RAG systems slice documents into chunks, typically 256 to 1024 tokens, embed each chunk independently, then retrieve chunks based on query similarity. The chunking boundary is arbitrary from a content perspective but deterministic from a technical perspective: fixed token counts, paragraph breaks, or heading structures. This mismatch between semantic structure and technical chunking creates systematic winners and losers in retrieval probability.
Winning content exhibits chunk coherence: each potential chunk segment makes sense in isolation. When a 512-token slice from the middle of your document lands in a retrieval candidate pool, that slice alone must match the query semantically and contain sufficient context for the generation model to extract value. Content designed for continuous reading, where meaning builds across sections and conclusions depend on preceding arguments, gets shredded by chunking. The conclusion chunk lacks the reasoning that justified it. The reasoning chunk lacks the conclusion it supports. Neither chunk alone matches queries seeking the complete insight.
Examine the failure mode concretely. A document explains that “Given the constraints discussed above, the optimal approach involves three considerations…” The chunk containing this sentence starts mid-document. The “constraints discussed above” exist in a different chunk that won’t be co-retrieved unless it independently matches the query. The generation model sees a reference to missing context and either hallucinates the constraints or produces a hedged, generic response. The content had the answer, but chunking made it inaccessible.

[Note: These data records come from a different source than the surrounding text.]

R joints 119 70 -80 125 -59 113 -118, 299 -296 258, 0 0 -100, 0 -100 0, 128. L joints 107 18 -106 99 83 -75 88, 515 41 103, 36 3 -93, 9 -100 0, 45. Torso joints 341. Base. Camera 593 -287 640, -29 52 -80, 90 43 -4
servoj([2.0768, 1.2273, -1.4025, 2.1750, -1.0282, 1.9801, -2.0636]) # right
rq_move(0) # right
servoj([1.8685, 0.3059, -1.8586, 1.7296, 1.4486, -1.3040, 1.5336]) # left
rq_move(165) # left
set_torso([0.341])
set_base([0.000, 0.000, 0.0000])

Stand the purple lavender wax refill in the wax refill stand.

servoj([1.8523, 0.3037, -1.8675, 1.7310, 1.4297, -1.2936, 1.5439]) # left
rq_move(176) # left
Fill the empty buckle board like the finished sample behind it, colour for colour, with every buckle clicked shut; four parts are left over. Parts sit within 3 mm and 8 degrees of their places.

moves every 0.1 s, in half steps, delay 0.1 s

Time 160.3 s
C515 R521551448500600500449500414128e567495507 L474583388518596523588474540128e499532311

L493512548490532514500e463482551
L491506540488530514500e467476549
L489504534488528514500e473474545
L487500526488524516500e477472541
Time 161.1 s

The winning structure follows a fractal self-similarity pattern: every scale of content, from paragraph to section to full document, provides complete value. Each paragraph states its main point explicitly without depending on previous paragraphs for context. Each section reintroduces relevant context before building on it. Entity references use full names on first mention within each chunk-sized segment, not just at document start. This feels repetitive when reading continuously but enables each chunk to function as a standalone retrieval unit.

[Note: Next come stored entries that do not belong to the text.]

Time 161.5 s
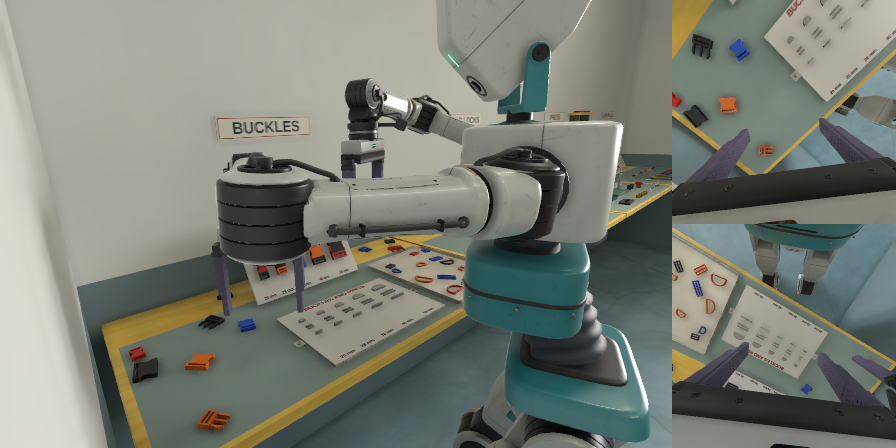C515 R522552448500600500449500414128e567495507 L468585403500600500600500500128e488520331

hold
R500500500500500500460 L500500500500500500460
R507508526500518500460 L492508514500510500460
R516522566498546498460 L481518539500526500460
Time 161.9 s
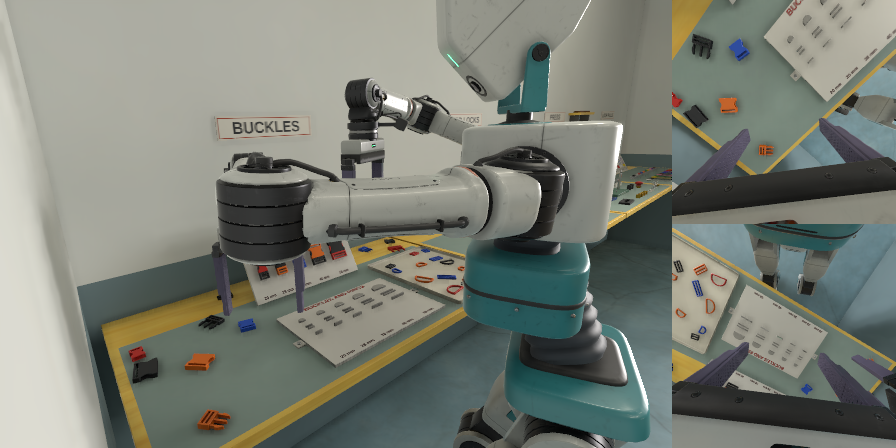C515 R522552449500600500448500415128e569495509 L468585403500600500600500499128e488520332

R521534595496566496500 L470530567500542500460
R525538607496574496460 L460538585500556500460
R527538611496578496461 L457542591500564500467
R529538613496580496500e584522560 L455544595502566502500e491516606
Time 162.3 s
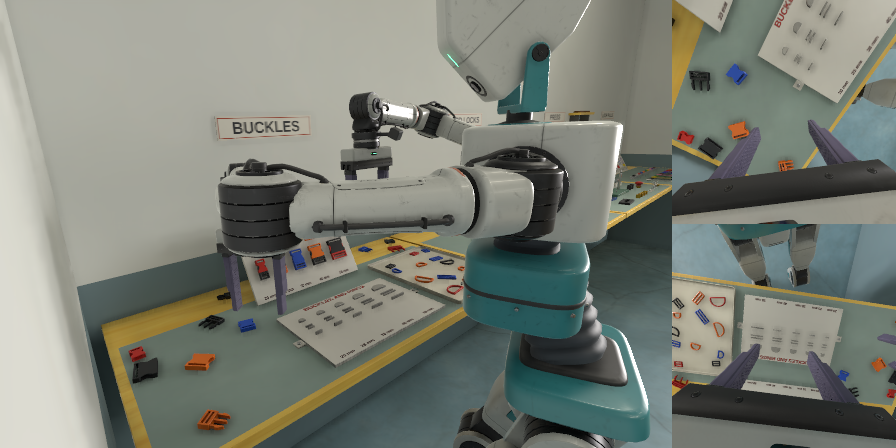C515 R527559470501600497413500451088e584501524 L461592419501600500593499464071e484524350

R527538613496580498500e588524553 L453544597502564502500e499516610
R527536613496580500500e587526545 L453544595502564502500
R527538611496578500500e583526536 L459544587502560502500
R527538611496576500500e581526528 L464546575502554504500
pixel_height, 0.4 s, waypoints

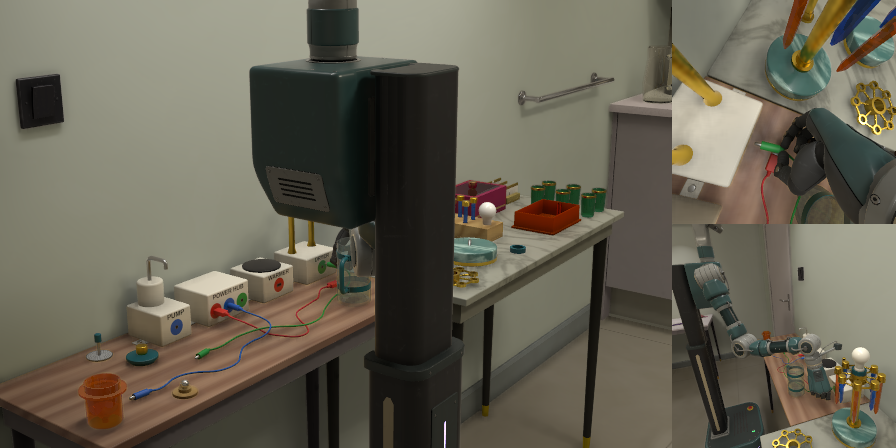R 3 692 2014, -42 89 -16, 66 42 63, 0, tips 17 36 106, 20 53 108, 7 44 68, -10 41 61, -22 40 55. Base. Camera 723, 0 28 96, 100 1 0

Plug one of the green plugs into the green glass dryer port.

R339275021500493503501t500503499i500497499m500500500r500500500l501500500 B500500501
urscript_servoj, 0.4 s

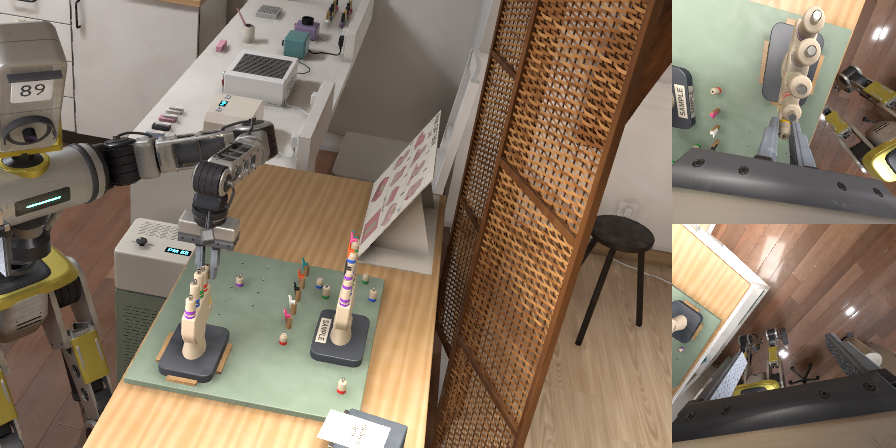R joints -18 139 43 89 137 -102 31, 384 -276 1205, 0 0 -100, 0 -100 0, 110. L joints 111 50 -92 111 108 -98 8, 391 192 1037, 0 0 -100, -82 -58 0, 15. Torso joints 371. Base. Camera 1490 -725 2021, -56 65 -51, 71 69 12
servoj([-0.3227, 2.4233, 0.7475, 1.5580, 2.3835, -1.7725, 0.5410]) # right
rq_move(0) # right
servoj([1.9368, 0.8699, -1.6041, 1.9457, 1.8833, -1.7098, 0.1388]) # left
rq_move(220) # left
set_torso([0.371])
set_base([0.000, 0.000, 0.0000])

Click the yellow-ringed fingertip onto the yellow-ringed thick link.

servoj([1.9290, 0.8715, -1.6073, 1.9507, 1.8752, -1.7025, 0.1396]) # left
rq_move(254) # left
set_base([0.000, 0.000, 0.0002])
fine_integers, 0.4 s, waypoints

Header dependency creates a specific failure pattern. Content organized as “Header: Topic X” followed by paragraphs that discuss “it” without restating what “it” refers to produces chunks where the explanatory paragraphs separate from their identifying headers. The query “how does Topic X work” matches the header chunk, but the header chunk contains no explanatory content. The explanation chunks don’t mention Topic X explicitly so they don’t match the query. Neither gets retrieved despite the document containing exactly what the query seeks. Fix by restating the topic noun within the first sentence of each explanatory paragraph.

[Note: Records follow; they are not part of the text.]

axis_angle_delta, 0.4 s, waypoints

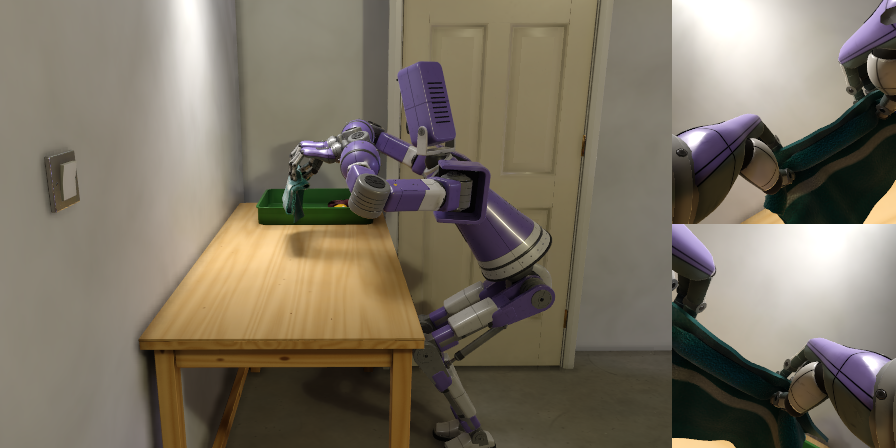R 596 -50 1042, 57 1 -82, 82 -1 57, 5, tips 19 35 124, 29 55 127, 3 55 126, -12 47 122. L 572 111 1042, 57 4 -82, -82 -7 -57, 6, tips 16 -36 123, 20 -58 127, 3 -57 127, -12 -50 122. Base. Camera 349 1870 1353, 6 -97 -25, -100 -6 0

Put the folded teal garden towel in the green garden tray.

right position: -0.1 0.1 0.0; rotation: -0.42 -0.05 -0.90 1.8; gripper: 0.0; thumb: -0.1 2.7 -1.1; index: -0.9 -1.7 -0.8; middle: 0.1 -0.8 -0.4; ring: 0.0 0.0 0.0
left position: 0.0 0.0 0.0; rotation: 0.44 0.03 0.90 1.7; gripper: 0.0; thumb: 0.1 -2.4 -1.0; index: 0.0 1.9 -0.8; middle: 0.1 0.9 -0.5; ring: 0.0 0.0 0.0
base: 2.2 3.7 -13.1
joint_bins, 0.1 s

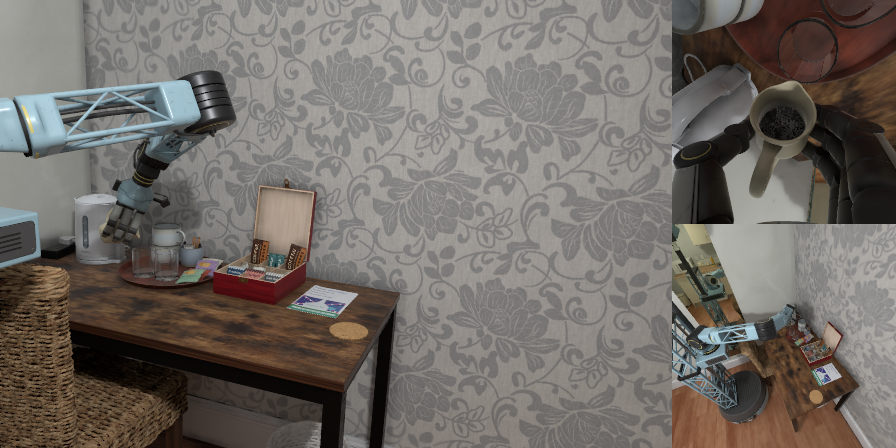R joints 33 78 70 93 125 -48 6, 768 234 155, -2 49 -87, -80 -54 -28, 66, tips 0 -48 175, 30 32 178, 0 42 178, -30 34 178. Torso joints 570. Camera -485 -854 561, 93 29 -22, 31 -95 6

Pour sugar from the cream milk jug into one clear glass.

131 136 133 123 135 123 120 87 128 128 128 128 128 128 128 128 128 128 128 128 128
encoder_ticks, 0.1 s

Pronoun density inversely correlates with chunk retrieval value. Every “it,” “this,” “they,” “the approach” that references something defined in a potentially-different chunk creates a comprehension gap if chunks separate. Documents optimized for readability typically introduce concepts once and reference them pronominally thereafter. Documents optimized for chunk retrieval restate concepts explicitly with a frequency that feels unnatural in continuous prose but ensures each chunk carries its own meaning.
Test your content’s chunk robustness using a simple extraction method. Copy any 500-word section from the middle of your document. Read it without the surrounding context. Questions to answer: Can you identify the main topic from this section alone? Are all referenced entities named explicitly within the section? Does the section contain complete insights or partial arguments requiring external context? If answers reveal dependency on missing context, the content fails chunk coherence.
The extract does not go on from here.